Fortunately, the claim doesn’t have to be extraordinary. It’s not necessary to show that Google is effectively a wholly-owned subsidiary of the federal government. There are all sorts of looser forms of control or relationship that can accomplish similar things, many of which aren’t extraordinary and, indeed, are natural.

Maybe Google execs just hang out with politicians, along with folks from Wall Street, Amazon, and the media conglomerates. They walk in the same social circles; they belong to the same clubs; they text each other funny memes. . . .

And like any group of friends, when one talks, the others listen. When one needs help, the others pitch in.

They're cronies, in other words.

Then combine that natural scenario with the cozy relationship between the federal government and American businesses in Central America in the first half of the 1900s. Combine that with the government's history of cronyism.

Surely, you find that unsettling.


Just Keep All This in Mind. That’s All I’m Saying

Maybe you don’t find it unsettling.

Maybe the logical response is, “By your own admission, this has been going on for over 300 years and everything is doing fine.”

Maybe.

But for 300 years we’ve been aware of it, at least at some level.

Increasingly, we’re not aware of it. Increasingly, there’s not a column in society to make us aware of it.

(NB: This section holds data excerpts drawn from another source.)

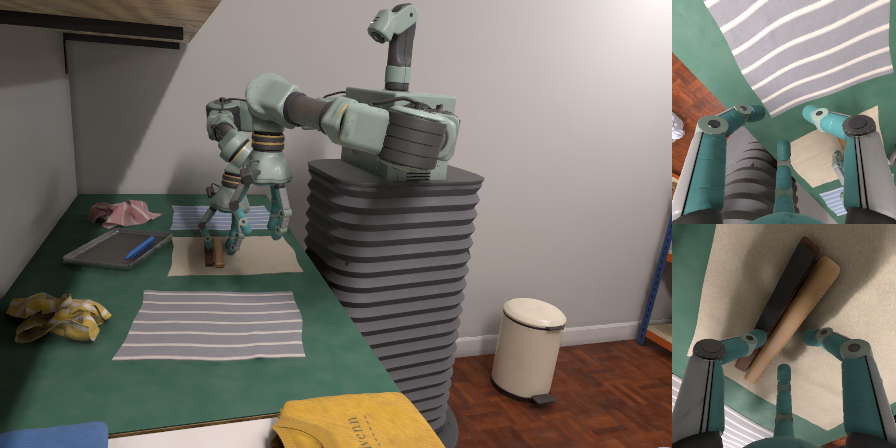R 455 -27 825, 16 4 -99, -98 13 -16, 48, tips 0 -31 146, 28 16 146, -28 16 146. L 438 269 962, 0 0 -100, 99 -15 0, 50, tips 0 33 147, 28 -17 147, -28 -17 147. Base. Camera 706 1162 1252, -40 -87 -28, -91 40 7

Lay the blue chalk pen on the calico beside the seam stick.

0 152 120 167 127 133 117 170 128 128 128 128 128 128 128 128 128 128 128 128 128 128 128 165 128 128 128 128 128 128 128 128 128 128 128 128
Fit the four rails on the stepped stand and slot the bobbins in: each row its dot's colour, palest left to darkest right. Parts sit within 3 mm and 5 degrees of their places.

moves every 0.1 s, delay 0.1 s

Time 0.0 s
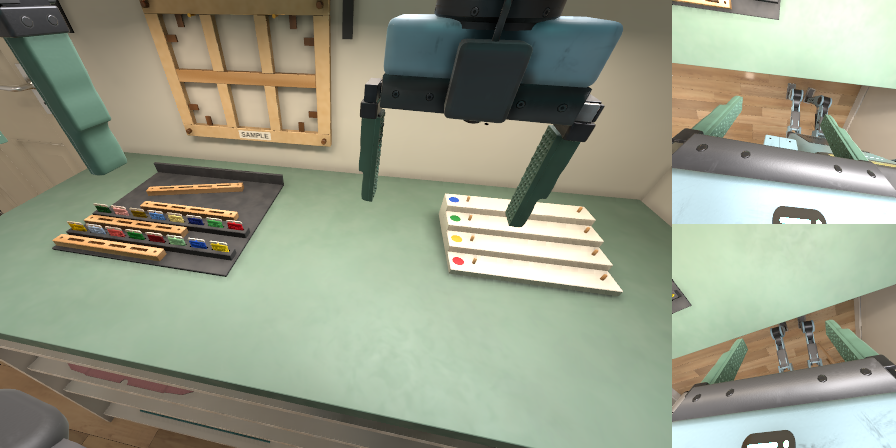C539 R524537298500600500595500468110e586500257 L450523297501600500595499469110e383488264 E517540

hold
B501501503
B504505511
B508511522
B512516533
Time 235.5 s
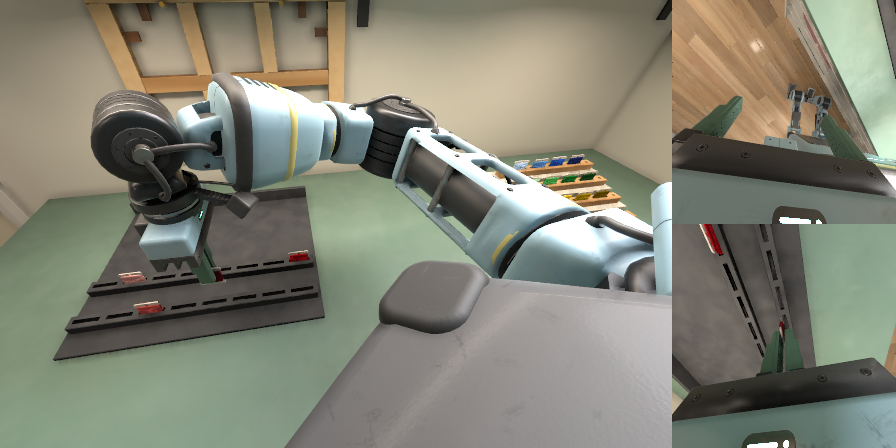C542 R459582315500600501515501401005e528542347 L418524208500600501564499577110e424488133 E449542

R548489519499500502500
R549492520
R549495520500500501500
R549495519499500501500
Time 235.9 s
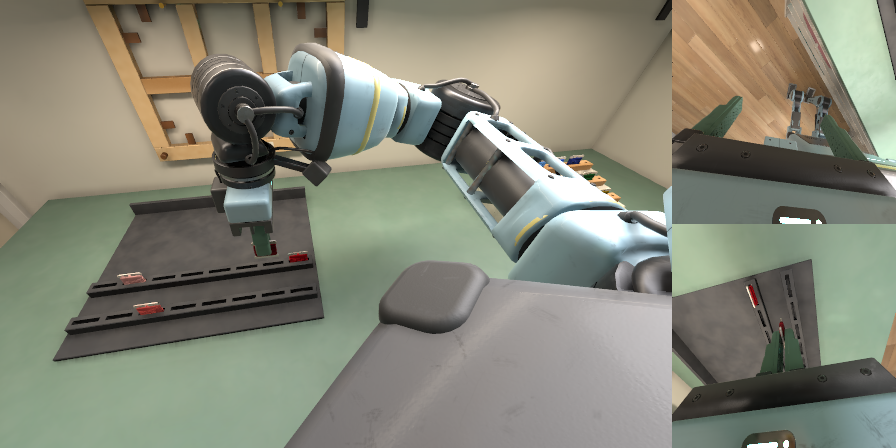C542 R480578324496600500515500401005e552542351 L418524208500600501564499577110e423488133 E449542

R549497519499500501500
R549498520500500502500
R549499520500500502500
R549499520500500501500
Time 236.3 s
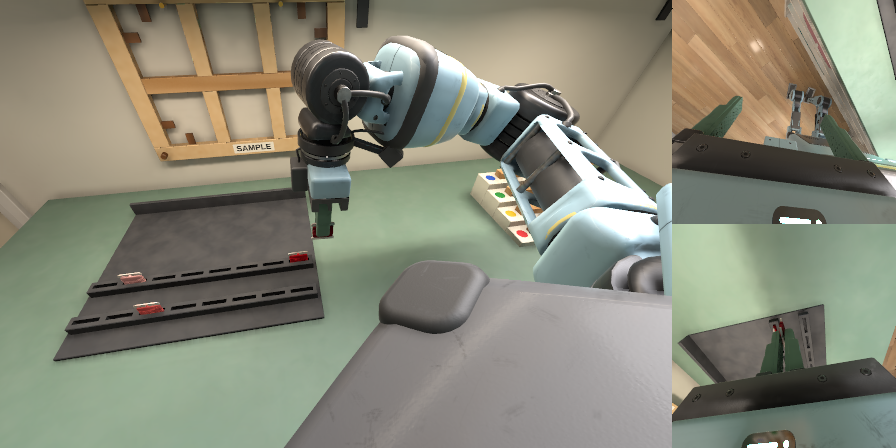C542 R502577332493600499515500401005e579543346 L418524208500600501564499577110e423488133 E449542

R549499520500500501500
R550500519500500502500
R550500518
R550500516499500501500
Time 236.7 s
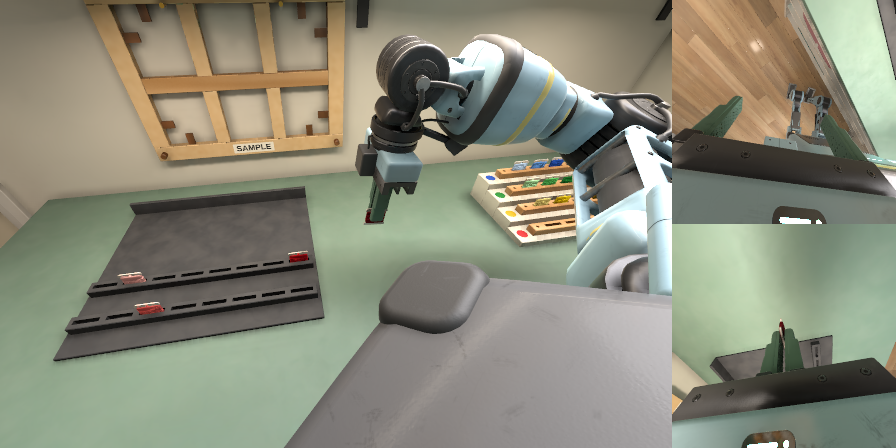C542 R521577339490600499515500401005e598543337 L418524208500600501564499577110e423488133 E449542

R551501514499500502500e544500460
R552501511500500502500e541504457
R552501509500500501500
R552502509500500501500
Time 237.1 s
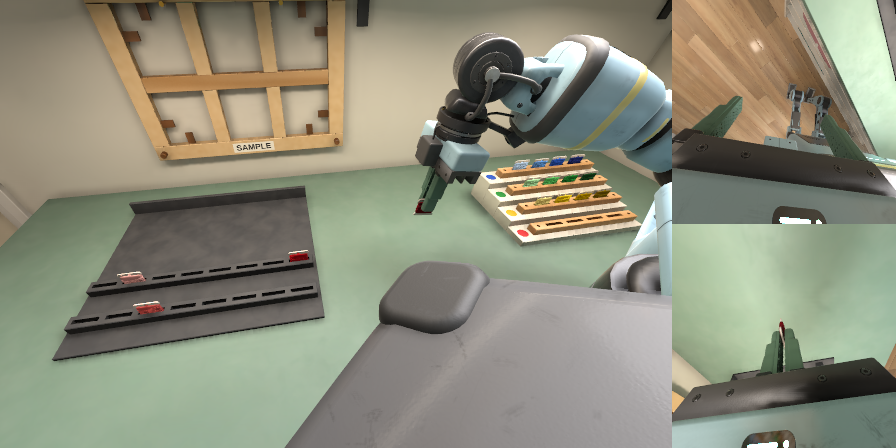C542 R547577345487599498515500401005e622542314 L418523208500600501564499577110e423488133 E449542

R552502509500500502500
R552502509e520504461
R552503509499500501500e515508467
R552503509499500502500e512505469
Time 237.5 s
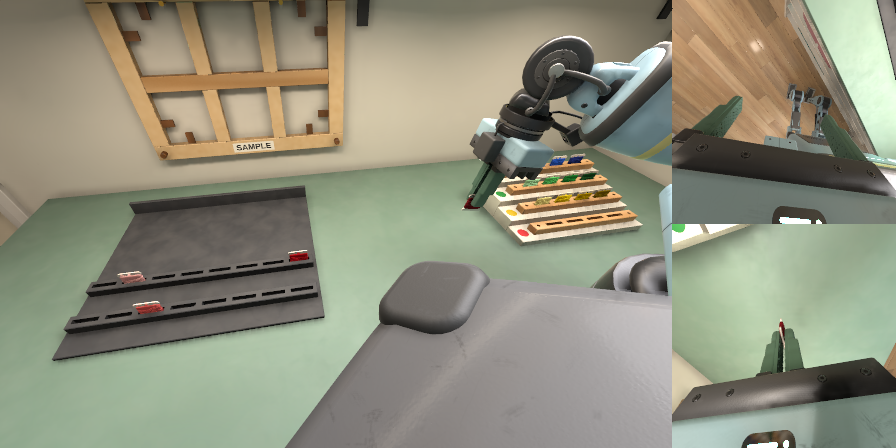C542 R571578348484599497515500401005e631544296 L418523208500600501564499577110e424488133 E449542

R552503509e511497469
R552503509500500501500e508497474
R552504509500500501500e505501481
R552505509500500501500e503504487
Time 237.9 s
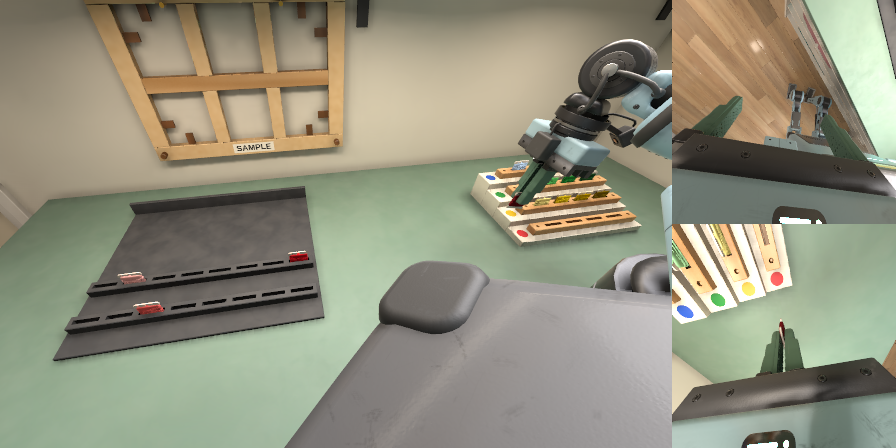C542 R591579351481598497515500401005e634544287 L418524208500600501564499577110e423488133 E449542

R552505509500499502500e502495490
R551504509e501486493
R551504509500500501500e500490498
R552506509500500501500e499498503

And when a column starts to get erected, it gets torn down by an effort that certainly appears coordinated.

Yet many of us don’t notice or don’t care, just as long as our own narrative is the one being preserved.

I’m not claiming Google is the Federal government. I’m not saying Joe Rogan is being persecuted by government action behind the scenes.

But we know such things have happened in the past. In fact, such things have often been the norm.

We need to be aware of it. That’s all I’m saying.